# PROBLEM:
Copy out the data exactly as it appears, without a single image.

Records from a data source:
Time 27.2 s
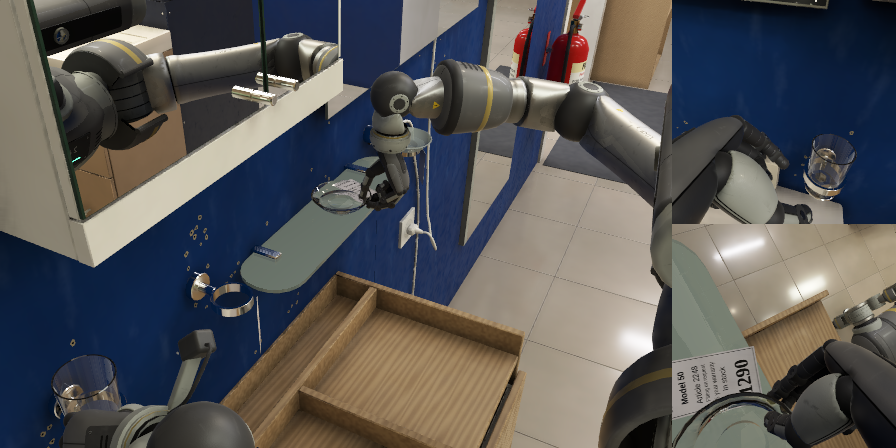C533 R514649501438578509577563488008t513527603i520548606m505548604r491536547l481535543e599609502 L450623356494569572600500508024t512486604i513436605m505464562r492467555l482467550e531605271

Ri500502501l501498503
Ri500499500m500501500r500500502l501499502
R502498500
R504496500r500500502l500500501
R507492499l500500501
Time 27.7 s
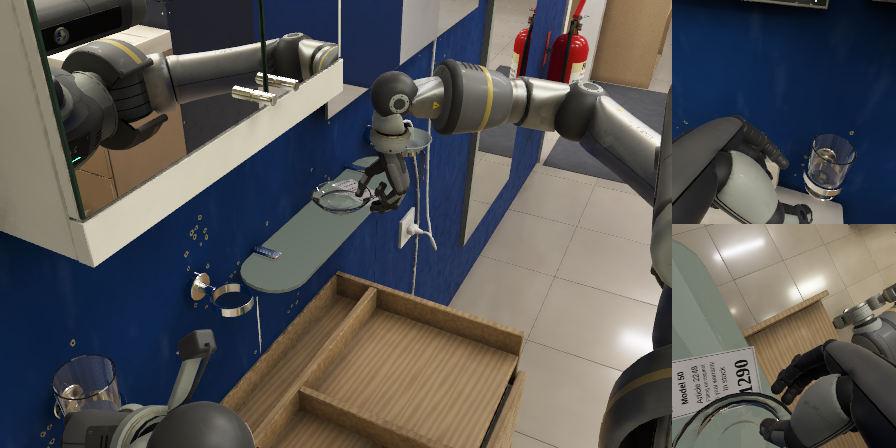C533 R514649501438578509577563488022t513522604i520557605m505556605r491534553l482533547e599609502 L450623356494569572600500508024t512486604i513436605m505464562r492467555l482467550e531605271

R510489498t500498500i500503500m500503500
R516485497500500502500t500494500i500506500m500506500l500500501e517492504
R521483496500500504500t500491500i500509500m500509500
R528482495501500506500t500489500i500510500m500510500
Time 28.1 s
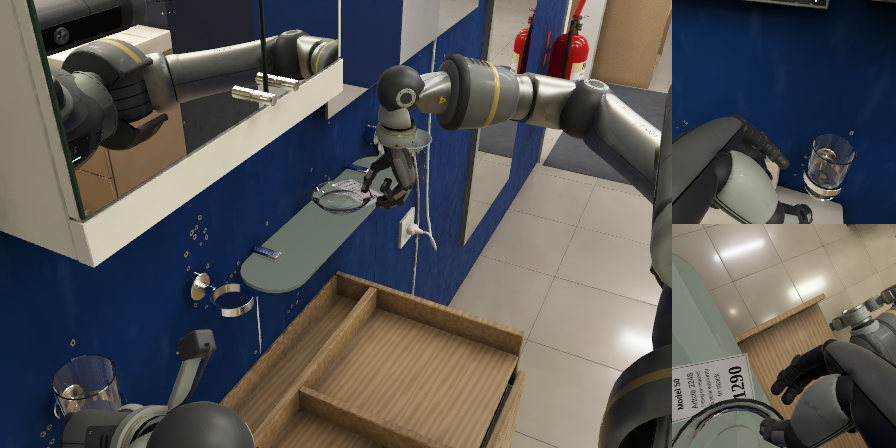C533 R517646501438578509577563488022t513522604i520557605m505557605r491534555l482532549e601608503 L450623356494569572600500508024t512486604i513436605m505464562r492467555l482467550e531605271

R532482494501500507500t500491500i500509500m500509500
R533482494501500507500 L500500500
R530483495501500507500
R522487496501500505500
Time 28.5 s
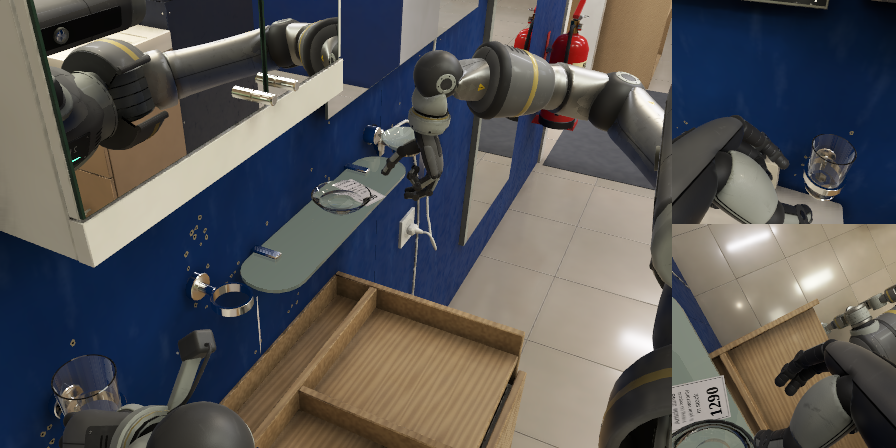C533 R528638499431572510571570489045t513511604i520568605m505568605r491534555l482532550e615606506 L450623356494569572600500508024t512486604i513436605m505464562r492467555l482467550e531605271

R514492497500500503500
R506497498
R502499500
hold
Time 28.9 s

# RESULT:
Time 27.2 s
C533 R514649501438578509577563488008t513527603i520548606m505548604r491536547l481535543e599609502 L450623356494569572600500508024t512486604i513436605m505464562r492467555l482467550e531605271

Ri500502501l501498503
Ri500499500m500501500r500500502l501499502
R502498500
R504496500r500500502l500500501
R507492499l500500501
Time 27.7 s
C533 R514649501438578509577563488022t513522604i520557605m505556605r491534553l482533547e599609502 L450623356494569572600500508024t512486604i513436605m505464562r492467555l482467550e531605271

R510489498t500498500i500503500m500503500
R516485497500500502500t500494500i500506500m500506500l500500501e517492504
R521483496500500504500t500491500i500509500m500509500
R528482495501500506500t500489500i500510500m500510500
Time 28.1 s
C533 R517646501438578509577563488022t513522604i520557605m505557605r491534555l482532549e601608503 L450623356494569572600500508024t512486604i513436605m505464562r492467555l482467550e531605271

R532482494501500507500t500491500i500509500m500509500
R533482494501500507500 L500500500
R530483495501500507500
R522487496501500505500
Time 28.5 s
C533 R528638499431572510571570489045t513511604i520568605m505568605r491534555l482532550e615606506 L450623356494569572600500508024t512486604i513436605m505464562r492467555l482467550e531605271

R514492497500500503500
R506497498
R502499500
hold
Time 28.9 s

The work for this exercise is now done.